Nasional Mondial Ekonomi Megapolitan Olahraga Rona The Alun-Alun Kupas Splash Wisata Perspektif Wawancara Edisi Weekend Foto Video Infografis

Menunggu KPK Pidanakan Korporasi pada Kasus E-KTP

Foto : KORAN JAKARTA / Muhaimin A Untung
A   A   A   Pengaturan Font

Penyidik KPK hampir setiap hari memeriksa mereka yang diduga mengetahui kasus dugaan koropsi e-KTP. Mereka yang diperiksa ini, baik sebagai saksi maupun tersangka dalam kasus e-KTP, termasuk sejumlah pejabat di perusahaan yang terlibat dalam proyek tersebut.

Masyarakat menunggu kiprah KPK memidanakan korporasi yang terlibat dalam tindak pidana korupsi dalam kasus e-KTP. Mungkinkah pidana korporasi diterapkan untuk yang kedua oleh KPK dalam kasus e-KTP. Untuk pertama kalinya KPK memidanakan korporasi dalam kosus korupsi, yaitu PT Duta Graha Indah.

Jaksa penuntut umum KPK, Kresno Anto Wibowo, dalam sidang di Pengadilan Tindak Pidana Korupsi (Tipikor) Jakarta, Senin (31/7), mengatakan PT Duta Graha Indah didakwa mendapatkan keuntungan 67,496 miliar rupiah dari dua proyek. Kedua proyek tersebut adalah pembangunan RS khusus infeksi dan pariwisata Universitas Udayana tahun anggaran 2009 dan 2010 serta Wisma Atlit dan gedung serbaguna Sumatera Selatan tahun 2010-2011.

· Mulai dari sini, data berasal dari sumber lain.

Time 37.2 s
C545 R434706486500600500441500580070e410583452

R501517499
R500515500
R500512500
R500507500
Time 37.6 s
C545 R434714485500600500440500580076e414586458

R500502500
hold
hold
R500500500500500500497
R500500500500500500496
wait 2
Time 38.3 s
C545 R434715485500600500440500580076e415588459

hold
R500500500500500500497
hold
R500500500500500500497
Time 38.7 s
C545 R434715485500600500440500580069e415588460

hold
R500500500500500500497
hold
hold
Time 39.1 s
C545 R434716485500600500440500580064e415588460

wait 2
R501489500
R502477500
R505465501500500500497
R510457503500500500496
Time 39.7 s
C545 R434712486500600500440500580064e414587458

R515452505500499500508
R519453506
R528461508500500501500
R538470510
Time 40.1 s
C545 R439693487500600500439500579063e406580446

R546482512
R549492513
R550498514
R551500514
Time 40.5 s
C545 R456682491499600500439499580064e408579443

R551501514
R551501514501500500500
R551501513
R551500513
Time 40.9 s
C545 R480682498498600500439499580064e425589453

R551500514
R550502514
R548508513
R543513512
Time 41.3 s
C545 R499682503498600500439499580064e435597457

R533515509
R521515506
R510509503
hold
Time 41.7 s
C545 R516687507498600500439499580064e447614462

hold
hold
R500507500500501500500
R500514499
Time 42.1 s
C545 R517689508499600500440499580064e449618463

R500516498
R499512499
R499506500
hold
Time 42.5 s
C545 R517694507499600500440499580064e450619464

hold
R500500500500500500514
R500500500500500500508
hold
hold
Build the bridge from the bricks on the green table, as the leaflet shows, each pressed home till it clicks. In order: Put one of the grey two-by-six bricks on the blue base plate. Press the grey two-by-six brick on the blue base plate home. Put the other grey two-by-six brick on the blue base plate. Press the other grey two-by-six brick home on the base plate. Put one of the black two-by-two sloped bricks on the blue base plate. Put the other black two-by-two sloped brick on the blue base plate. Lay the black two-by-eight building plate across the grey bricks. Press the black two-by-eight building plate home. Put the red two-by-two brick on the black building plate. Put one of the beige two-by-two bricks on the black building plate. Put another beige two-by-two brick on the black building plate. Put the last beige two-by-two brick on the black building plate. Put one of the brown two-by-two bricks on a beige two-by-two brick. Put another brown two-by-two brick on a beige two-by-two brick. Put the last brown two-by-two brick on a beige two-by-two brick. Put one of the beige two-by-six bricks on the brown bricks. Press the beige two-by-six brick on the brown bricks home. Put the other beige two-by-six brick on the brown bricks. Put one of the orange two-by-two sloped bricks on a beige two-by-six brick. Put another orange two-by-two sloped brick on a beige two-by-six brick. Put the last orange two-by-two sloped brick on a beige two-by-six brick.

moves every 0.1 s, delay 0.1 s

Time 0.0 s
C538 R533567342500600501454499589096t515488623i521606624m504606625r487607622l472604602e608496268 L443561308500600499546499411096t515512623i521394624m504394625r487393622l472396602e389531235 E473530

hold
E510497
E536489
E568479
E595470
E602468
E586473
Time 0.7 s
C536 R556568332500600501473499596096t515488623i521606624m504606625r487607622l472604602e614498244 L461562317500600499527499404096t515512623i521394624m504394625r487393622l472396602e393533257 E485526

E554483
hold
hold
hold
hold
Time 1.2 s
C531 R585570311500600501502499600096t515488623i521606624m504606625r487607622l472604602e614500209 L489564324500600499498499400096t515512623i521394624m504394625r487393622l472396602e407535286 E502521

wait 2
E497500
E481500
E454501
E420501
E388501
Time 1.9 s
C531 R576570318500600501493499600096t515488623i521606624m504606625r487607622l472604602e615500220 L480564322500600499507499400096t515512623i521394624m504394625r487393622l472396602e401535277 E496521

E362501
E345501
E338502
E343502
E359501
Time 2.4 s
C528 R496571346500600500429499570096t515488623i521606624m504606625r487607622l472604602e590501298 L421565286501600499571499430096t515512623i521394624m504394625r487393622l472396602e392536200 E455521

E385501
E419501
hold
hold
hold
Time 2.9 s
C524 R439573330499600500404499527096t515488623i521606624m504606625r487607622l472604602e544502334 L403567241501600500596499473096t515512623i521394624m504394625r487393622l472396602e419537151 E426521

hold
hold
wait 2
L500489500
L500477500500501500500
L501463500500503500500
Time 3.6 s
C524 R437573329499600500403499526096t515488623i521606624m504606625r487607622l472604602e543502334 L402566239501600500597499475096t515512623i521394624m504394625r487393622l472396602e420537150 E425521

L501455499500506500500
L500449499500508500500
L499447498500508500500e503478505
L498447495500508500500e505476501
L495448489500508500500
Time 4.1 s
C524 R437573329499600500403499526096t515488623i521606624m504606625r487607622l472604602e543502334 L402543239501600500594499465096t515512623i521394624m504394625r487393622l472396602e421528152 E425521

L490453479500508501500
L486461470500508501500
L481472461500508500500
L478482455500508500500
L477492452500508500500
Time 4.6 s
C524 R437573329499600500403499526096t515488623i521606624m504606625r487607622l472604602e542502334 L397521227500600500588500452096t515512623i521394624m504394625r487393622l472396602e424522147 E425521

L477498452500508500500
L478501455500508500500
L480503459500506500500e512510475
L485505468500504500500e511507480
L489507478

"Terdakwa Dudung Purwadi bersama-sama dengan Muhammad Nazarudin dan Made Meregawa melakukan kesepakatan dalam pengaturan proyek pembangunan RS khusus infeksi dan pariwisata Universitas Udayana TA 2009 dan 2010 dalam rangka memenangkan PT Duta Graha Indah sebagai rekanan sehingga memperkaya PT Duta Graha Indah pada 2009 setidaknya sebesar 6,78 miliar rupiah," kata Kresno.

Dengan menetapkan PT Duta Graha Indah sebagai tersangka pidana korporasi, KPK semakin percaya diri untuk menetapkan perusahaan lain yang melakukan kecurangan dalam bisnisnya. Tidak menutup kemungkinan hal serupa akan digunakan untuk mengusut dalam kasus korupsi e-KTP.

"Itu tidak menutup kemungkinan kami menjerat korporasi yang terlibat dalam dugaan korupsi, termasuk perusahaan yang terlibat kasus e-KTP.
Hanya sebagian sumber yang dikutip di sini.